Sun, Apr 03, 2005 - Page 10 News List

Oil prices surge past US$57 a barrel

NEW HIGH Light, sweet crude oil climbed nearly US$2 on Friday amid growing concern over supplies. Meanwhile airlines and fuel traders tried to lock in prices

AP , WASHINGTON

Oil prices rallied to a settlement high above US$57 a barrel on Friday, sparked by a surge in gasoline futures as worries about tight petroleum-product supplies continued to push the market higher.

Analysts said the nearly US$2-a-barrel run-up in oil prices suggested there is new money coming into the market from hedge funds and other speculators, as well as from commercial players, such as airlines and fuel distributors, that are trying to lock in prices now out of fear that the upward trend may continue.

Another factor appeared to be an investment bank report that said strong demand and tight supplies could cause a "super spike" that will push oil prices above US$100 a barrel.

After climbing as high as US$57.49 a barrel, light, sweet crude for May delivery settled at US$57.27 a barrel on the New York Mercantile Exchange, an increase of US$1.87. The previous Nymex settlement high was US$56.72 a barrel, set on March 18. The exchange's intraday peak of US$57.60 was set on March 17.

In London, Brent crude futures rose US$2.22 to US$56.51 a barrel on the International Petroleum Exchange.

Oil prices are now 67 percent higher than a year ago, but still well below the inflation-adjusted high above US$90 a barrel set in 1980.

Oil analyst Marshall Steeves of Refco Group Inc in New York said the rally in fuel prices is "overdone."

"I don't think the sky's the limit," Steeves said. "At some point, there'll be some impact on demand. But where that price is, is hard to determine."

At the moment, gasoline demand is up about 2 percent from a year ago and the average retail price of unleaded gasoline is US$2.15 a gallon (3.8 liters) in the US, according to the US Energy Department.
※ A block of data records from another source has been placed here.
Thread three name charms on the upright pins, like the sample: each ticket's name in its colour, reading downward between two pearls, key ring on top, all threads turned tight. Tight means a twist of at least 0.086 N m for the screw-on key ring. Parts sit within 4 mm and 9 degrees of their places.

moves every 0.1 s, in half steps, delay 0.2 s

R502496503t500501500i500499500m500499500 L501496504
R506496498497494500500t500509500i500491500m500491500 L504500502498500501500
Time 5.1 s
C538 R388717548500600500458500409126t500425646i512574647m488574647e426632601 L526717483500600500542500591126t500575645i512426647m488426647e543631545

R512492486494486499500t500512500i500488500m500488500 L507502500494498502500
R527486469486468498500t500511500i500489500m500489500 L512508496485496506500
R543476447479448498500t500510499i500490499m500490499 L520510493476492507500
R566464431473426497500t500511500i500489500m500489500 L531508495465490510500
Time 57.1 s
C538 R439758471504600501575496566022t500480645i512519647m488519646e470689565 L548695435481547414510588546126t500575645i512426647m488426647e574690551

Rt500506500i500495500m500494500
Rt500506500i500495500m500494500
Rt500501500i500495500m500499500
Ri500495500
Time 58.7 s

On Friday, gasoline futures rose nearly US$0.07 to US$1.73 a gallon. Gasoline futures are up more than US$0.15, or 10 percent, over the past three days.

Tom Kloza, director of Oil Price Information Service, said the recent surge in gasoline futures means average US pump prices are likely to rise above US$2.25 a gallon within a few weeks.

However, Kloza added in an e-mail, "that's not to say that the market is acting in a justified, dignified, and appropriate manner. It hasn't been doing that for a while."

Several analysts have been critical of an extremely bullish report that Goldman Sachs distributed to the media on Thursday, saying it created unreasonable fear in the market. The report said that oil prices could go as high as US$105 a barrel -- the price Goldman Sachs said may be necessary to significantly curb energy consumption.

Goldman Sachs analyst Arjun Murti said factors contributing to the run-up in prices include geopolitical turmoil in oil-producing countries.

"Oil markets may have entered the early stages of what we have referred to as a 'super spike' period -- a multiyear trading band of oil prices high enough to meaningfully reduce energy consumption and recreate a spare capacity cushion only after which will lower energy prices return," the report said.

Other analysts said they would expect a slowdown in demand well before that point, and that oil producing nations already have plenty of economic incentive to add more supply to the market.

Oil analyst Victor Shum of Texas-based Purvin & Gertz in Singapore said the chances of crude oil reaching US$105 a barrel were slim.

"It will take a confluence of many events to happen," he said. "For example, if oil reserves in Saudi Arabia were significantly destroyed, then we could see a spike."